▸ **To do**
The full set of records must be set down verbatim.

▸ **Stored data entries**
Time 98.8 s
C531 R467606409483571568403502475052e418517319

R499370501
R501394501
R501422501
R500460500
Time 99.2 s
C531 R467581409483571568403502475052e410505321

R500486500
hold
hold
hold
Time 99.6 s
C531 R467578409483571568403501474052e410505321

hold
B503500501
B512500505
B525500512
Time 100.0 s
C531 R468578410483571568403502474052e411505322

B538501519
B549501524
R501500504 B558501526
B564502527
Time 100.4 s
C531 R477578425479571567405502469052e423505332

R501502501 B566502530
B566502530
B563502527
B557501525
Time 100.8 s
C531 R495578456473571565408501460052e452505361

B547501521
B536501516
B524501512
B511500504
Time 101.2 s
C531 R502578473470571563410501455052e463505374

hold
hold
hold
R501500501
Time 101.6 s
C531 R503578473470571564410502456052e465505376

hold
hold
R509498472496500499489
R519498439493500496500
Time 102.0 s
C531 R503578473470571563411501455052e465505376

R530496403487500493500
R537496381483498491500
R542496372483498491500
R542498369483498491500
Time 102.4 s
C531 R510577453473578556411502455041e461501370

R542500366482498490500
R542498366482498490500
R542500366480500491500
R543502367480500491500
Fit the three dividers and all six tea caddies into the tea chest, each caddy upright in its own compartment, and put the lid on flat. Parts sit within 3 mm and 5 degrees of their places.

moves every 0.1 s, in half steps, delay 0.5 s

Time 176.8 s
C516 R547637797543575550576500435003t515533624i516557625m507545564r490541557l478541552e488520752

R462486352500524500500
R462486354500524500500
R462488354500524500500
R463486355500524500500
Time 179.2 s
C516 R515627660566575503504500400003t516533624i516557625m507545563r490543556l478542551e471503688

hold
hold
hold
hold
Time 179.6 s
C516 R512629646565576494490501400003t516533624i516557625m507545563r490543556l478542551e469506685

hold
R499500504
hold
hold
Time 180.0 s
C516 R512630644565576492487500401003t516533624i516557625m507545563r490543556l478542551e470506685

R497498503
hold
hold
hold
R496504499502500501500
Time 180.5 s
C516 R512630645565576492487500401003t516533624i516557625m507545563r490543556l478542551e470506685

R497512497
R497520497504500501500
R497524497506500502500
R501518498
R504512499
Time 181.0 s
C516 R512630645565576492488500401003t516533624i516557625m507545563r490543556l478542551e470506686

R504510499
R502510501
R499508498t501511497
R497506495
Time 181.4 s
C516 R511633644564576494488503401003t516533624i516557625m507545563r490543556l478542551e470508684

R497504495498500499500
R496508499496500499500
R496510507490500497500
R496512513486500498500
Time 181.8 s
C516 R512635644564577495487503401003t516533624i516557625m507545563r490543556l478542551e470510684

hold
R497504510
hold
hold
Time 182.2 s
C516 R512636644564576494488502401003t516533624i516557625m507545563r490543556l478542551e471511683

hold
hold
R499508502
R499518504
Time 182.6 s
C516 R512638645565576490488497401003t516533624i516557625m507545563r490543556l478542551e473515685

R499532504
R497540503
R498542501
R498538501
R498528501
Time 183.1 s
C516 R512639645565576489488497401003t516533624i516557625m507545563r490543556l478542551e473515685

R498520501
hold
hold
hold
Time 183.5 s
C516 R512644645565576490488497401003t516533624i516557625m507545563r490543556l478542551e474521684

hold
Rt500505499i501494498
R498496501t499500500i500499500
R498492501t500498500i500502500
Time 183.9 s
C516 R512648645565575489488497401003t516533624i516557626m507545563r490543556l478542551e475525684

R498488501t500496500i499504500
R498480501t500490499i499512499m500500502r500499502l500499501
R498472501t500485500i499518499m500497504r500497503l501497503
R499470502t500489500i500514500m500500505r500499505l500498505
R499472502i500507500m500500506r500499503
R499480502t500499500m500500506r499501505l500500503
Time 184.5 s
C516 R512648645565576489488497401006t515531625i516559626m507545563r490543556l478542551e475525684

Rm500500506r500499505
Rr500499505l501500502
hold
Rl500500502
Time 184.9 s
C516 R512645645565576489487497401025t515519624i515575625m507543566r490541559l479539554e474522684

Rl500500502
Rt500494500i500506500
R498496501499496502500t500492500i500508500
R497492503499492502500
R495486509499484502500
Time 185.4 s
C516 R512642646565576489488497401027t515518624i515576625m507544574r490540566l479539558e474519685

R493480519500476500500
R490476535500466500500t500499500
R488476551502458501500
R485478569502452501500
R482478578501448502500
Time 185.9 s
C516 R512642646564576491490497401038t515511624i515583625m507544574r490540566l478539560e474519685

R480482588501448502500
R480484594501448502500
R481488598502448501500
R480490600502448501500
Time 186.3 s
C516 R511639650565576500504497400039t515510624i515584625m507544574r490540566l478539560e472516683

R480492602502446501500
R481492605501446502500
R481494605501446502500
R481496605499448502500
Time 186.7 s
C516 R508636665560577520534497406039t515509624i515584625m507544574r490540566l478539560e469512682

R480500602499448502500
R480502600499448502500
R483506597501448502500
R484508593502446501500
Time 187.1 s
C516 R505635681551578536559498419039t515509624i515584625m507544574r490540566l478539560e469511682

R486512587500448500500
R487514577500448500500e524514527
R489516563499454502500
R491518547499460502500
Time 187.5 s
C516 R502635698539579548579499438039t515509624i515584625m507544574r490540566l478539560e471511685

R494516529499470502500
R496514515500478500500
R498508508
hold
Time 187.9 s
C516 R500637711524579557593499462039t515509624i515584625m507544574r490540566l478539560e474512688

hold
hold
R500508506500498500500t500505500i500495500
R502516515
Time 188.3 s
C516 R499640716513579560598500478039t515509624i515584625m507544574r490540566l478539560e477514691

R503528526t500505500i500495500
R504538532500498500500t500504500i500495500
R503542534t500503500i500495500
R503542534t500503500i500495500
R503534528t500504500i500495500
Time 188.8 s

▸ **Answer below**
Time 98.8 s
C531 R467606409483571568403502475052e418517319

R499370501
R501394501
R501422501
R500460500
Time 99.2 s
C531 R467581409483571568403502475052e410505321

R500486500
hold
hold
hold
Time 99.6 s
C531 R467578409483571568403501474052e410505321

hold
B503500501
B512500505
B525500512
Time 100.0 s
C531 R468578410483571568403502474052e411505322

B538501519
B549501524
R501500504 B558501526
B564502527
Time 100.4 s
C531 R477578425479571567405502469052e423505332

R501502501 B566502530
B566502530
B563502527
B557501525
Time 100.8 s
C531 R495578456473571565408501460052e452505361

B547501521
B536501516
B524501512
B511500504
Time 101.2 s
C531 R502578473470571563410501455052e463505374

hold
hold
hold
R501500501
Time 101.6 s
C531 R503578473470571564410502456052e465505376

hold
hold
R509498472496500499489
R519498439493500496500
Time 102.0 s
C531 R503578473470571563411501455052e465505376

R530496403487500493500
R537496381483498491500
R542496372483498491500
R542498369483498491500
Time 102.4 s
C531 R510577453473578556411502455041e461501370

R542500366482498490500
R542498366482498490500
R542500366480500491500
R543502367480500491500
Fit the three dividers and all six tea caddies into the tea chest, each caddy upright in its own compartment, and put the lid on flat. Parts sit within 3 mm and 5 degrees of their places.

moves every 0.1 s, in half steps, delay 0.5 s

Time 176.8 s
C516 R547637797543575550576500435003t515533624i516557625m507545564r490541557l478541552e488520752

R462486352500524500500
R462486354500524500500
R462488354500524500500
R463486355500524500500
Time 179.2 s
C516 R515627660566575503504500400003t516533624i516557625m507545563r490543556l478542551e471503688

hold
hold
hold
hold
Time 179.6 s
C516 R512629646565576494490501400003t516533624i516557625m507545563r490543556l478542551e469506685

hold
R499500504
hold
hold
Time 180.0 s
C516 R512630644565576492487500401003t516533624i516557625m507545563r490543556l478542551e470506685

R497498503
hold
hold
hold
R496504499502500501500
Time 180.5 s
C516 R512630645565576492487500401003t516533624i516557625m507545563r490543556l478542551e470506685

R497512497
R497520497504500501500
R497524497506500502500
R501518498
R504512499
Time 181.0 s
C516 R512630645565576492488500401003t516533624i516557625m507545563r490543556l478542551e470506686

R504510499
R502510501
R499508498t501511497
R497506495
Time 181.4 s
C516 R511633644564576494488503401003t516533624i516557625m507545563r490543556l478542551e470508684

R497504495498500499500
R496508499496500499500
R496510507490500497500
R496512513486500498500
Time 181.8 s
C516 R512635644564577495487503401003t516533624i516557625m507545563r490543556l478542551e470510684

hold
R497504510
hold
hold
Time 182.2 s
C516 R512636644564576494488502401003t516533624i516557625m507545563r490543556l478542551e471511683

hold
hold
R499508502
R499518504
Time 182.6 s
C516 R512638645565576490488497401003t516533624i516557625m507545563r490543556l478542551e473515685

R499532504
R497540503
R498542501
R498538501
R498528501
Time 183.1 s
C516 R512639645565576489488497401003t516533624i516557625m507545563r490543556l478542551e473515685

R498520501
hold
hold
hold
Time 183.5 s
C516 R512644645565576490488497401003t516533624i516557625m507545563r490543556l478542551e474521684

hold
Rt500505499i501494498
R498496501t499500500i500499500
R498492501t500498500i500502500
Time 183.9 s
C516 R512648645565575489488497401003t516533624i516557626m507545563r490543556l478542551e475525684

R498488501t500496500i499504500
R498480501t500490499i499512499m500500502r500499502l500499501
R498472501t500485500i499518499m500497504r500497503l501497503
R499470502t500489500i500514500m500500505r500499505l500498505
R499472502i500507500m500500506r500499503
R499480502t500499500m500500506r499501505l500500503
Time 184.5 s
C516 R512648645565576489488497401006t515531625i516559626m507545563r490543556l478542551e475525684

Rm500500506r500499505
Rr500499505l501500502
hold
Rl500500502
Time 184.9 s
C516 R512645645565576489487497401025t515519624i515575625m507543566r490541559l479539554e474522684

Rl500500502
Rt500494500i500506500
R498496501499496502500t500492500i500508500
R497492503499492502500
R495486509499484502500
Time 185.4 s
C516 R512642646565576489488497401027t515518624i515576625m507544574r490540566l479539558e474519685

R493480519500476500500
R490476535500466500500t500499500
R488476551502458501500
R485478569502452501500
R482478578501448502500
Time 185.9 s
C516 R512642646564576491490497401038t515511624i515583625m507544574r490540566l478539560e474519685

R480482588501448502500
R480484594501448502500
R481488598502448501500
R480490600502448501500
Time 186.3 s
C516 R511639650565576500504497400039t515510624i515584625m507544574r490540566l478539560e472516683

R480492602502446501500
R481492605501446502500
R481494605501446502500
R481496605499448502500
Time 186.7 s
C516 R508636665560577520534497406039t515509624i515584625m507544574r490540566l478539560e469512682

R480500602499448502500
R480502600499448502500
R483506597501448502500
R484508593502446501500
Time 187.1 s
C516 R505635681551578536559498419039t515509624i515584625m507544574r490540566l478539560e469511682

R486512587500448500500
R487514577500448500500e524514527
R489516563499454502500
R491518547499460502500
Time 187.5 s
C516 R502635698539579548579499438039t515509624i515584625m507544574r490540566l478539560e471511685

R494516529499470502500
R496514515500478500500
R498508508
hold
Time 187.9 s
C516 R500637711524579557593499462039t515509624i515584625m507544574r490540566l478539560e474512688

hold
hold
R500508506500498500500t500505500i500495500
R502516515
Time 188.3 s
C516 R499640716513579560598500478039t515509624i515584625m507544574r490540566l478539560e477514691

R503528526t500505500i500495500
R504538532500498500500t500504500i500495500
R503542534t500503500i500495500
R503542534t500503500i500495500
R503534528t500504500i500495500
Time 188.8 s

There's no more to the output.